Communities are not what they used to be
A major (and controversial) topic in ecology is the way in which plants and animals associated to form natural communities. Discussions on this point started at the beginnings of the science of ecology, especially in the early twentieth century. A study just released by S. Kathleen Lyons and other authors in Nature concludes that the way of organizing communities has changed throughout the Holocene due to human’s impact, and this can be very important for our capacity to understand future responses of communities to global changes.
The authors start fwith a quantification of the co-occurrence in 359,896 pairs of taxa found in 80 assemblages (fossils or recent, 38 of mammals and 42 of plants) of the last 300 million years. In most pairs of taxa, the co-occurrence statistically occurs at random.
Things will no longer be as before, and we can not rely on the analogy with the past to predict anything in the future. Something very basic has changed.

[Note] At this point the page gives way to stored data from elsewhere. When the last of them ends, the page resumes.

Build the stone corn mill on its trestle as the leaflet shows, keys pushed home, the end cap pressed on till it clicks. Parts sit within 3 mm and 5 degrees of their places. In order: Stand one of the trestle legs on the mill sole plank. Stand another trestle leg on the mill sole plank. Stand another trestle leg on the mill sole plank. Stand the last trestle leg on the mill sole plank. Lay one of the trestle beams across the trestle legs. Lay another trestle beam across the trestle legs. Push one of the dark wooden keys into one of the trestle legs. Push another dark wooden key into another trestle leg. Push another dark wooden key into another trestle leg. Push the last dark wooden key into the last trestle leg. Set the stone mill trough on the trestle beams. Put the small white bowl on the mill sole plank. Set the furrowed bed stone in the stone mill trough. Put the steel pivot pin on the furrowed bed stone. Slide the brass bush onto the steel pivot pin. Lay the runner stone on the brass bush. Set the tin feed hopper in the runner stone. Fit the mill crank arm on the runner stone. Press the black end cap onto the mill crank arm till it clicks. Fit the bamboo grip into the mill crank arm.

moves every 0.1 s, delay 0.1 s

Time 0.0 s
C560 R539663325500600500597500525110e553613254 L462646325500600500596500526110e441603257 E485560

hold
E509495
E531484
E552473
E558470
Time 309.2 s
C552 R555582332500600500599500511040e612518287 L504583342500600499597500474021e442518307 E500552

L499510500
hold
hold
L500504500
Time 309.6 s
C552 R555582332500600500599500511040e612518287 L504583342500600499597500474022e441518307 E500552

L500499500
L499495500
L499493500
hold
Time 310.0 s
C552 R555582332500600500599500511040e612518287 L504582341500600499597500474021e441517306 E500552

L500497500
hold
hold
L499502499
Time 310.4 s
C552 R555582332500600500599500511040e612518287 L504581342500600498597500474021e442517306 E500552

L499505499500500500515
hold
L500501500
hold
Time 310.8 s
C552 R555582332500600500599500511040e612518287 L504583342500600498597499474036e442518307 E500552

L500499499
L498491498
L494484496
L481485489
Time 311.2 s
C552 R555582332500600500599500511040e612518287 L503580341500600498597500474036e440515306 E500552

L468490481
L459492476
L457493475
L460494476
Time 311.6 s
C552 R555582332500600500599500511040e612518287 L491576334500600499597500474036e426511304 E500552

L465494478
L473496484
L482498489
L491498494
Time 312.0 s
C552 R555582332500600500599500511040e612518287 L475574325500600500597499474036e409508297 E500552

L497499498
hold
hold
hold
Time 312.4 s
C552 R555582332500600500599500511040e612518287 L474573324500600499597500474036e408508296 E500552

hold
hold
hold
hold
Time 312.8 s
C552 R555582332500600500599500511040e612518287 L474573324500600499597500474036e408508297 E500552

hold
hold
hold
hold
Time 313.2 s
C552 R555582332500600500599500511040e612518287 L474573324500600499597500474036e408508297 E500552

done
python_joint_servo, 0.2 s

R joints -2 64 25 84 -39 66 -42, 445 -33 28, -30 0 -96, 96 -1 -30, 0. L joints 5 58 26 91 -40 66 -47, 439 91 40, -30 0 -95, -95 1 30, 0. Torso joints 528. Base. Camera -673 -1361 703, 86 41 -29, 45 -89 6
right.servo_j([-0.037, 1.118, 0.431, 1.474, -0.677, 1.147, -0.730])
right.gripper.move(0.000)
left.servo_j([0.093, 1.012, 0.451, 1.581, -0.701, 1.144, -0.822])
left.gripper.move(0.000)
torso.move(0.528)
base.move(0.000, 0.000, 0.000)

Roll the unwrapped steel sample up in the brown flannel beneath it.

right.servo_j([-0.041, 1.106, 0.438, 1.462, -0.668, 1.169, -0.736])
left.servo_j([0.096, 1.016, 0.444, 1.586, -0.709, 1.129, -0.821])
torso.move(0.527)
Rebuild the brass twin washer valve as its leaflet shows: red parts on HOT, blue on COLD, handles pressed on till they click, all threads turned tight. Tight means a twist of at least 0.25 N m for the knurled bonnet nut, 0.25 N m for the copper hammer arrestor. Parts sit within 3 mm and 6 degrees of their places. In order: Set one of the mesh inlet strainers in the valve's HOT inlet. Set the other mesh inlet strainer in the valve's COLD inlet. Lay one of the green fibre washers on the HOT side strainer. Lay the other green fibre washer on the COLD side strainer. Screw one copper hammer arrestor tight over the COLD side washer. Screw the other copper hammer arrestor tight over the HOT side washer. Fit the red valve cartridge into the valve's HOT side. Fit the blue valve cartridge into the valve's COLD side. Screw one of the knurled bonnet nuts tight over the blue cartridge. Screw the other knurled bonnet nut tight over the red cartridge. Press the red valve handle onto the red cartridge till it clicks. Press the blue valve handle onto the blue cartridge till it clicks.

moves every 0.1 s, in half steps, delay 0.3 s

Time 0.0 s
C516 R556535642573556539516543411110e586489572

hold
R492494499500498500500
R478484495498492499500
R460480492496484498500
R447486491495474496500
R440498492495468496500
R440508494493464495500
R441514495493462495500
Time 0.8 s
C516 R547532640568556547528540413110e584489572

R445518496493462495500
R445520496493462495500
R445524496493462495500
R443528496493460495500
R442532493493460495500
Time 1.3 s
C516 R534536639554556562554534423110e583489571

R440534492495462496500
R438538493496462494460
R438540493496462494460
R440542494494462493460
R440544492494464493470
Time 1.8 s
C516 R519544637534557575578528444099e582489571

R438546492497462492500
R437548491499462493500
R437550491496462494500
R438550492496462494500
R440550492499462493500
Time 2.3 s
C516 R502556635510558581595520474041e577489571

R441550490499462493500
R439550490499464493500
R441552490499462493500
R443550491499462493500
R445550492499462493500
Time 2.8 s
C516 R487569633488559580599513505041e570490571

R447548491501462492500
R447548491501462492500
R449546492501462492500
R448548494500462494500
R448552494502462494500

However, a significant number of pair tends to occur together more or less often than would be expected by chance. So far, this is not a surprise. But those pairs that deviate from random between the Carboniferous (307 million years ago) and the early Holocene (11,700 years ago) are more prone to aggregation (64% of the pairs that differ from random expectation). However, since then, and in line with the expansion of agriculture and increasing human demography, particularly since 6000 years ago, this group dropped to 37%, while increasing the pairs with a segregated statistical trend. This phenomenon did not occur in previous periods of major change, like the Permo-Trias, the Cretaceous to Paleocene or the Paleocene to Eocene transitions.
The authors believe that the tendency to segregation may be due to negative interactions (competition, predation) between the two species, to different habitat preferences and to different limitations on the dispersion, while the tendency to aggregate can result from positive interactions between species, similar habitat preferences and concordant dispersion. The authors attribute the observed change to more segregation to 1) hunting and domestication; 2) changes in land use; 3) increased fire regime; 4) increasing fragmentation and the emergence of barriers in the dispersion; 5) dispersion, deliberate or accidental, of species beyond their range.
As Gregory P. Dietl points out in his commentary on this article by Lyons (et al.), if the results are confirmed things will no longer be as before, and we can not rely on the analogy with the past to predict anything in the future. Something very basic has changed. Or, if we want to be optimistic, we will forced to rethink how we use information from the past to anticipate the future.
I was surprised that neither the article nor the commentary refer to another aspect of the issue probably related (but how?). I am referring to the impoverishment in species due to the human impact. It is clear that this impoverishment is another consequence of the same causes pointed earlier for the increased segregation, but probably impoverishment and segregation are not independent. In any case, I think that this article, which employs an interesting methodology, opens a path that will surely be fruitful.
Mentioned articles:
- Lyons, S.K., et al. Holocene shifts in the assembly of plant and animal communities implicate human impacts. Nature 529: 80-83 (2016).
- Dietl, G.P. Different worlds. Nature 529: 29-30 (2016).